Anyway. I SAY ALL THAT TO SAY.  Just imagine a day I rant and rave about any of these topics and just go fuckin wild. Just imagine. Pretend it happened.

dsfjskldjf “

I don’t have children and don’t give a fuck about other people’s children. […] And, whoops, they’re definitely not my problem.”

I MEAN. Yeah. I’m not sure the fandom activists on this website are old enough to be aware, but the whole “won’t everyone just think of the chillllldrennnnn” is so last decade, not to mention socially irrelevant and…entirely ineffective at approaching some kind of social order, if that’s even what they’re attempting to do with the purity politics. I’m not getting paid to be on here and babysit someone else’s kids. Like. I’m not the one who made the decision to bring them into this world, so I don’t know why it would be my responsibility to create content that caters to this nebulous hypothetical group of corruptible innocents floating around in the very clearly nsfw-marked corner of the internet.

Then there’s this creepy new trend I’ve been seeing lately where kids…I guess…assume that their status as a marginalized/oppressed identity = social capital?

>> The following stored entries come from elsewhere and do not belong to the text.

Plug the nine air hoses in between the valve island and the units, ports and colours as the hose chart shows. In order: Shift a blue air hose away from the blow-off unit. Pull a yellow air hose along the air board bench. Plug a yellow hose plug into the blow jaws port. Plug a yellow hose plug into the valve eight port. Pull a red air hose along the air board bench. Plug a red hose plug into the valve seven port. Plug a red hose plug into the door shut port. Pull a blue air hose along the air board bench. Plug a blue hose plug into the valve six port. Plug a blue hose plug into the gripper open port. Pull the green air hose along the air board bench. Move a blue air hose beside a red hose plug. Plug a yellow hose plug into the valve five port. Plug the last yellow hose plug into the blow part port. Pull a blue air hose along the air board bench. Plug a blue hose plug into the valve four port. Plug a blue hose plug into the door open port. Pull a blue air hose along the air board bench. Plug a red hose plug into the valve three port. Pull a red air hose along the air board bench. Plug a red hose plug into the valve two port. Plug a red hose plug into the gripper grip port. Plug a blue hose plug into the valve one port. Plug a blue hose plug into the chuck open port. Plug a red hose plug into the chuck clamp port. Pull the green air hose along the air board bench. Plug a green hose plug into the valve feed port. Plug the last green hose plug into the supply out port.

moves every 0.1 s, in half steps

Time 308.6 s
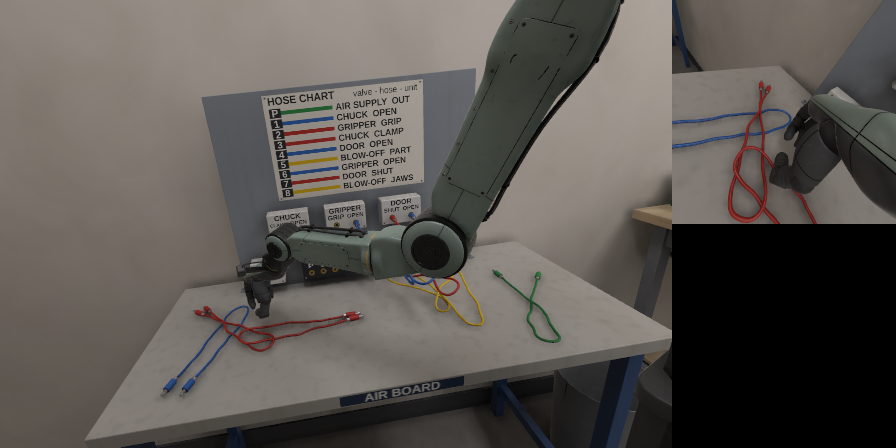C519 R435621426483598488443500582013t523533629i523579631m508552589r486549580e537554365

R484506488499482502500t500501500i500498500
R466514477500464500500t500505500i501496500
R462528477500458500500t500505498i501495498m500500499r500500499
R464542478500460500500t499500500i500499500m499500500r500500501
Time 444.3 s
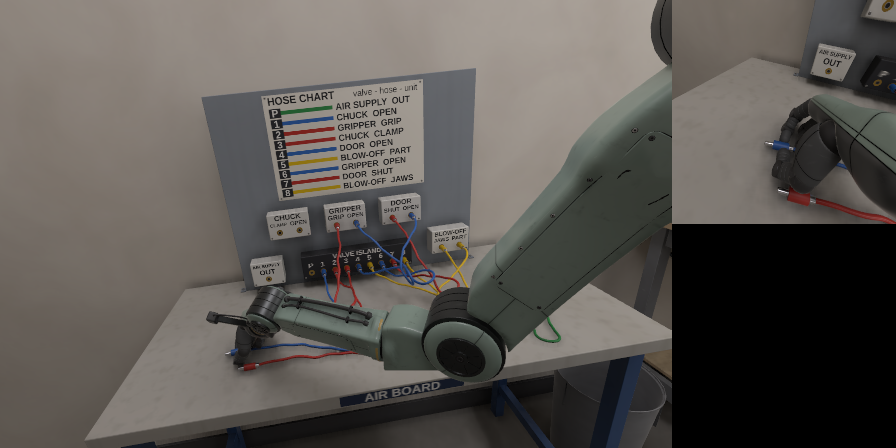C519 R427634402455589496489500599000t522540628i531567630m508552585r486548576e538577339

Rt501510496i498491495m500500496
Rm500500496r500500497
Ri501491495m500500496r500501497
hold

And attempt to use that as a weapon to harass other people? Which is so similar to the old “I participate in church activities X amount more than you do, so I’m allowed to preach at you about what you do with your life” and “the way I perceive things is the only correct way and if you disagree or have irrefutable evidence that states otherwise, then you should be eradicated from the community because my personal discomfort should be elevated to the status of law” and it’s…supremely disturbing. Because it reeks so blatantly of evangelical conservatism.

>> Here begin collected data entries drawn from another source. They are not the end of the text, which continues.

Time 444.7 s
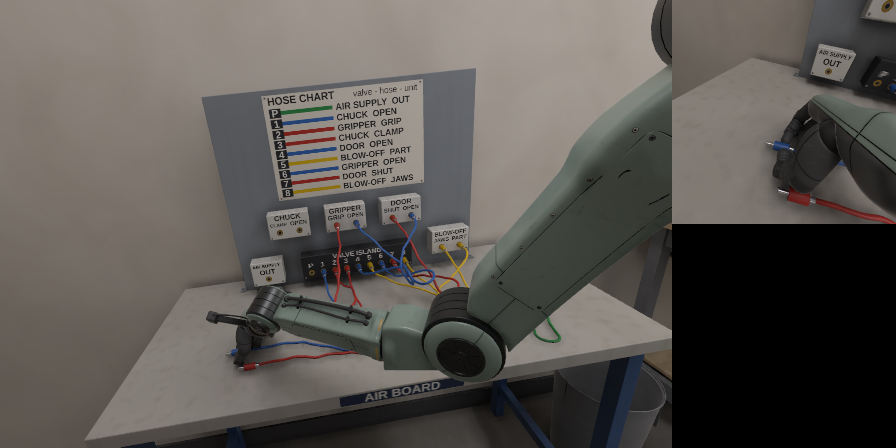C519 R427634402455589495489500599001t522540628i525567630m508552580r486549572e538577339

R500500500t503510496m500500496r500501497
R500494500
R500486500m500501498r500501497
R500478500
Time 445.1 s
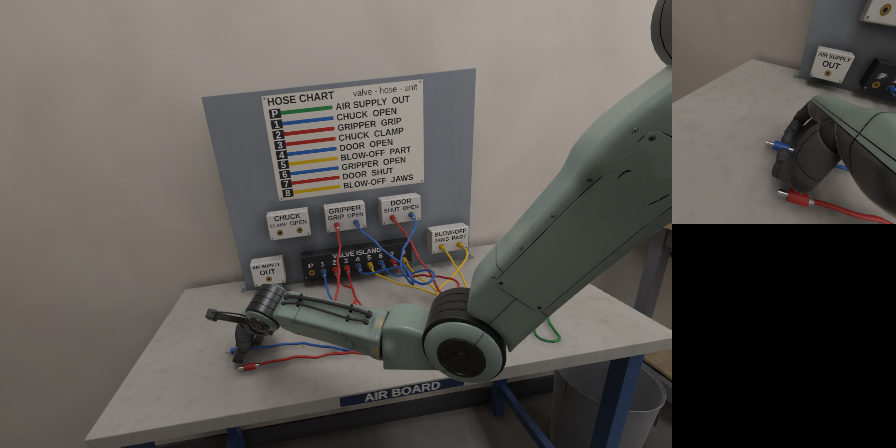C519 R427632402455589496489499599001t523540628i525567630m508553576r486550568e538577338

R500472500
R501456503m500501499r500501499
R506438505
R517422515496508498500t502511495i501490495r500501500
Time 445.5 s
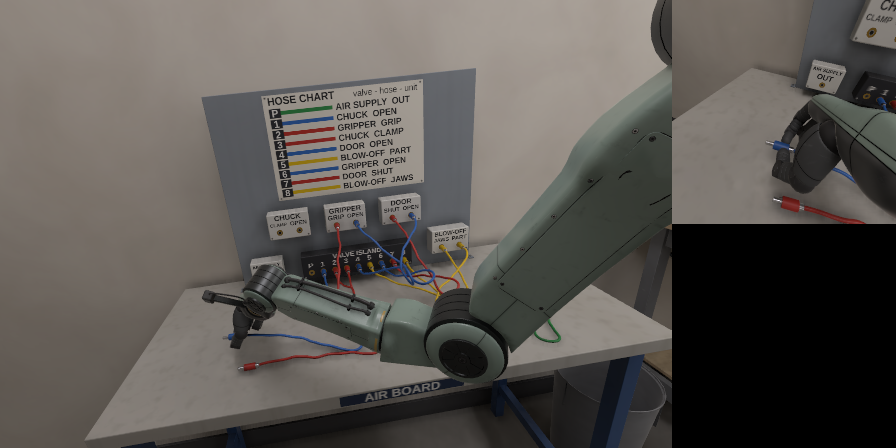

Like, on some minute empathetic level, I’m aware that a lot of the purity politics that happens within fandom is largely perpetuated by 1) extremely young/inexperienced people who are also 2) American, and that’s such a dangerous combination right now because their aggression is coming from a place of social impotence and desperation, where harassing other marginalized identities within their own orbit is less likely to result in any form of serious consequences while giving them the only source of power or control they feel they might ever experience because shit is hopeless right now. But. That doesn’t really excuse that kind of behavior, especially when they end up championing the very cult-like conservatism they claim to oppose and will only end up making things significantly worse for themselves in the long run. It’s even worse that they have no idea they’re doing it, because they’re too young to really recognize the manipulative social patterns that really started gaining traction during the Bush administration, and as such, they don’t understand why my generation responds so, so negatively toward it.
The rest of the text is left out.